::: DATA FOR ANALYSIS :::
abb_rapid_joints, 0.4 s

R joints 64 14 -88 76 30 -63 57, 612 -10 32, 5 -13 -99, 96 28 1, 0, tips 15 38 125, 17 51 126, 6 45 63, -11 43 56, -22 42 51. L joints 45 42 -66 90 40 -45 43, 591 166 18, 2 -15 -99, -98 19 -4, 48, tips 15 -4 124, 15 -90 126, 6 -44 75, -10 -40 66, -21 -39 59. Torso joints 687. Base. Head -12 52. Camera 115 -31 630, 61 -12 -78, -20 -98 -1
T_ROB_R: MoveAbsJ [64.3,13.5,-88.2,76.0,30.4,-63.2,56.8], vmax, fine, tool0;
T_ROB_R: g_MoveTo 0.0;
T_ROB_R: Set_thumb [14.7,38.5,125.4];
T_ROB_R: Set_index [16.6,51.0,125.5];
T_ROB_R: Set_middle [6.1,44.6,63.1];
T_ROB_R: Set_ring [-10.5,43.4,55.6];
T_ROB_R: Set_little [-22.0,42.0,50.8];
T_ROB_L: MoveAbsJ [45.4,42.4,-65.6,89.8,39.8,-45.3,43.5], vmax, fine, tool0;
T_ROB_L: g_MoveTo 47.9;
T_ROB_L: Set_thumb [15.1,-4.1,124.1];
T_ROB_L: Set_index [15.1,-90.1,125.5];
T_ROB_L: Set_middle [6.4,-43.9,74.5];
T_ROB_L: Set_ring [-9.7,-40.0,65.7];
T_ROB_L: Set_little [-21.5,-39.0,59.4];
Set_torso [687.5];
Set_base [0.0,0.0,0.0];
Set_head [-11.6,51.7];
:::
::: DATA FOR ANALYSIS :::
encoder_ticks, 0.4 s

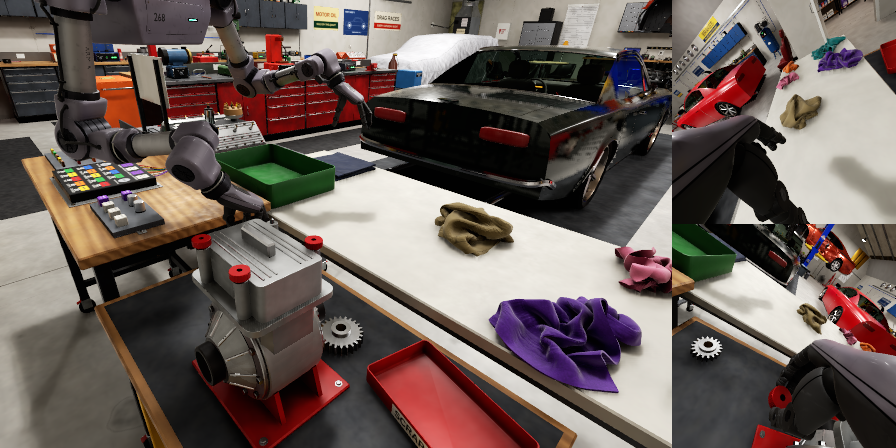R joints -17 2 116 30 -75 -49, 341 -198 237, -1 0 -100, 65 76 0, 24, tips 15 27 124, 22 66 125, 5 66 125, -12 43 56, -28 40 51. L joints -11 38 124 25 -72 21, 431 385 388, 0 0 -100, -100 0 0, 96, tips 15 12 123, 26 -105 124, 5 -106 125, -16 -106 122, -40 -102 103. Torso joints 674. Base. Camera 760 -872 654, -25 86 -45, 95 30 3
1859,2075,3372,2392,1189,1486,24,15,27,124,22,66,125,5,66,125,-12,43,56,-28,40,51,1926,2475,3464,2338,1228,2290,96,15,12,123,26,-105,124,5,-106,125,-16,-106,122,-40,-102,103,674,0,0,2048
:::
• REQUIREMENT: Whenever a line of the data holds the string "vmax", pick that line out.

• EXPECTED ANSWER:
T_ROB_R: MoveAbsJ [64.3,13.5,-88.2,76.0,30.4,-63.2,56.8], vmax, fine, tool0;
T_ROB_L: MoveAbsJ [45.4,42.4,-65.6,89.8,39.8,-45.3,43.5], vmax, fine, tool0;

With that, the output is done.